Additional development wells were drilled to delineate the extent of the reservoir. The field was discovered using seismic.

Currently the field is operated by Mar/Reg Oil Company, an independent oil company based in Nevada.

== Geology ==
The a cross section of the field. The field is composed of a natural gas cap, oil column. The field was delineated by drilling of five wells.

Algal Mound

The field has cumulative oil production of approximately 350 thousand barrels of oil and 900 million cubic feet of natural gas.
The field consists of limestone horizon with vertical fractures that run northeast–southwest.

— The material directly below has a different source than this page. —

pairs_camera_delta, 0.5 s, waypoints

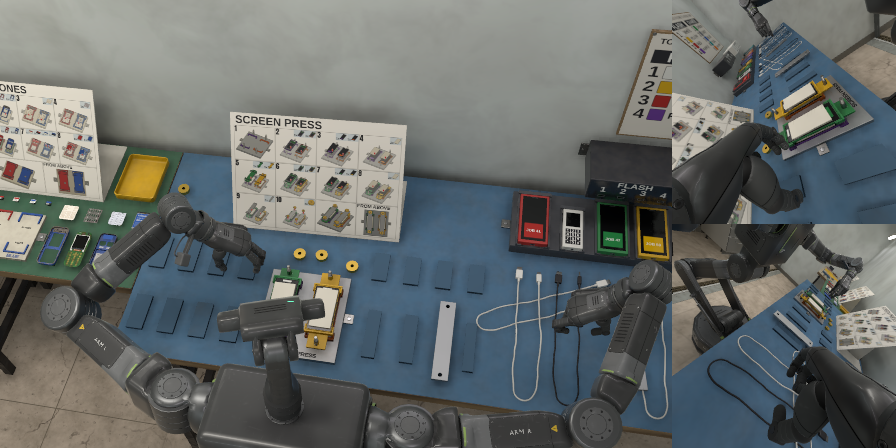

Due to the fracturing, the field is not efficiently drained.

Regional setting: South-central Paradox Basin.

Producing formation(s): Pennsylvanian-Desert Creek zone of the Paradox Formation at approximately 5,500 feet depth.
Additional production is from the Honaker Trail and the Ismay formations.

Type of trap: Stratigraphic, carbonate algal-mound.

Desert Creek Isopach

== Oil composition ==
Crude oil produced has the following composition:

- 43.6 - API gravity
- Pour point - 15 degree F.
- Color - Yellow-brown
- Sulfur content - Low
- Viscosity - 0.4 cps

== Natural gas composition ==
- BTU - 1340 to 1470
- Specific gravity - .496

Additional studies by the Utah Department of Geology has encouraged the drilling of horizontal wells to efficiently drain the reservoir.